The above examples illustrate only a few embodiments of the invention, which are described in detail and are not to be construed as limiting the scope of the invention. It should be noted that it will be apparent to those skilled in the art that several variations and modifications can be made without departing from the spirit of the invention, which are all within the scope of the invention.
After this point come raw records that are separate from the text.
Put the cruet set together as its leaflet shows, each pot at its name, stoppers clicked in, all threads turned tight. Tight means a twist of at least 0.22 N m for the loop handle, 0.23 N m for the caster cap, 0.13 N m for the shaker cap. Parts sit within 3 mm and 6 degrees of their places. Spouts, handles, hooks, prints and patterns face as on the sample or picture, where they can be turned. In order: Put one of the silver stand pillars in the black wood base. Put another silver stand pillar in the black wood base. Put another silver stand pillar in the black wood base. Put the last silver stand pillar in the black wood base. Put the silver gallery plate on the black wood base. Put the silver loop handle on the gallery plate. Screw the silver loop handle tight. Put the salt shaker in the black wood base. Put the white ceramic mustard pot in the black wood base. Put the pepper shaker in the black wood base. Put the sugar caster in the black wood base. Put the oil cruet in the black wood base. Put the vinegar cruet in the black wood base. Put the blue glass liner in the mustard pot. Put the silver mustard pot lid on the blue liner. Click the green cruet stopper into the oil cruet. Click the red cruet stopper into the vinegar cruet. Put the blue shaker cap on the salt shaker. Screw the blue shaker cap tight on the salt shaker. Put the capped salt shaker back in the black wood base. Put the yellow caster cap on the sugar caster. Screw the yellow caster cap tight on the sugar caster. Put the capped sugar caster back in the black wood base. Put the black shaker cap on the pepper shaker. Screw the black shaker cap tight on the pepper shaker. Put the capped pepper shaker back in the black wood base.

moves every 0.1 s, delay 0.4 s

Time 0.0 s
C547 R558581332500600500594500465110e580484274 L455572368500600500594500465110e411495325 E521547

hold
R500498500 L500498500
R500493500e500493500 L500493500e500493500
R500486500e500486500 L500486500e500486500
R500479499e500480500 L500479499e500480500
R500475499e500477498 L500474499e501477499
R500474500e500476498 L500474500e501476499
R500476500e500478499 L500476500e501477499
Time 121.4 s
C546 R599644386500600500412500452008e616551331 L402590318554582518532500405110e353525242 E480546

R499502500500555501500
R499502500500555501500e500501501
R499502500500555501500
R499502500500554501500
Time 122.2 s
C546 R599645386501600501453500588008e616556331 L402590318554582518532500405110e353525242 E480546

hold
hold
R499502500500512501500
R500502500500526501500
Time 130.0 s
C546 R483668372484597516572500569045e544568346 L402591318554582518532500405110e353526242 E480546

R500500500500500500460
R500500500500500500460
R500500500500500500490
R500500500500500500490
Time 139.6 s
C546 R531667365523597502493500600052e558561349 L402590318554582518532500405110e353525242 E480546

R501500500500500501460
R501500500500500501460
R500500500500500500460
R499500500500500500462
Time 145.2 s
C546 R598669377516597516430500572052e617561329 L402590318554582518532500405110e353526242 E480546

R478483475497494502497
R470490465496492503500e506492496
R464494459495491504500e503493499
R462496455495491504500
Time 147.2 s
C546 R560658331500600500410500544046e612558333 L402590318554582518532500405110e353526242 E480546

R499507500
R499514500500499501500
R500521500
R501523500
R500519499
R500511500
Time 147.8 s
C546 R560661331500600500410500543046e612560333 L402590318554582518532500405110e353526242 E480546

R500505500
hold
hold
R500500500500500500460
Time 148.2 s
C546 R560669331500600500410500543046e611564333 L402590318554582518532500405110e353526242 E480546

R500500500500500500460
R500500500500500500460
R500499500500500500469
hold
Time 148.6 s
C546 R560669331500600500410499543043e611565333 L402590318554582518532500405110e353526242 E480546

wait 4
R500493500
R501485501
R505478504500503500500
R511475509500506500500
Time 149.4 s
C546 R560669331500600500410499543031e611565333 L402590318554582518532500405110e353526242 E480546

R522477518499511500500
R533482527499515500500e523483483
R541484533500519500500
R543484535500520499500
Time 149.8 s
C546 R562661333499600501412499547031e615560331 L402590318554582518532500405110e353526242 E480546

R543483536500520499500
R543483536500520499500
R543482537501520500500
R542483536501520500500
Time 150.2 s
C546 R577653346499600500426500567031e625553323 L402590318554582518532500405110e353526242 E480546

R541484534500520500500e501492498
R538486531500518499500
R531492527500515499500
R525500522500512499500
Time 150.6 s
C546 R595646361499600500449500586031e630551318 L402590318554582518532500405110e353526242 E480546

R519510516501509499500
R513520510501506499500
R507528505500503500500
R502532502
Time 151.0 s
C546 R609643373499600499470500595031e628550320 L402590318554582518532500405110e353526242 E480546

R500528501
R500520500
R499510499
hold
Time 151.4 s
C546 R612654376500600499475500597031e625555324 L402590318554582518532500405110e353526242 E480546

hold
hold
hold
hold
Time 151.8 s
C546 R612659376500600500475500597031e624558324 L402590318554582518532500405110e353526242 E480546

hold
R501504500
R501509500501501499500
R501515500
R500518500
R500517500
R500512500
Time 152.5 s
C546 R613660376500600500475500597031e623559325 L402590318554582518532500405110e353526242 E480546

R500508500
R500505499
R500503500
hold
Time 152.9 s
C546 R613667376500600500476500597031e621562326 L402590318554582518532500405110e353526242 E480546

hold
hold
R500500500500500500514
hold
Accordingly, the scope of the invention should be assessed as that of the appended claims.

Claims

1. A preparation method of 2-fluoro-5-formylbenzonitrile is characterized in that: the method comprises the following steps:

Wherein the intermediate I is The intermediate II isThe target product is；

In step S1, the halide is sodium chloride; the aldehyde is paraformaldehyde or 30% formaldehyde solution, the acid is concentrated sulfuric acid,

In step S1, the catalyst is anhydrous zinc chloride;

in the step S2, the hydrolysis is carried out in an alkaline aqueous solution, wherein the alkali is one of sodium carbonate, potassium carbonate, sodium hydroxide and triethylamine;

in step S3, the oxidizing agent used in the oxidation reaction is sodium hypochlorite; x in the intermediate I is Cl,

The reaction temperature of the step S1, the step S2 and the step S3 is 0-100 ℃.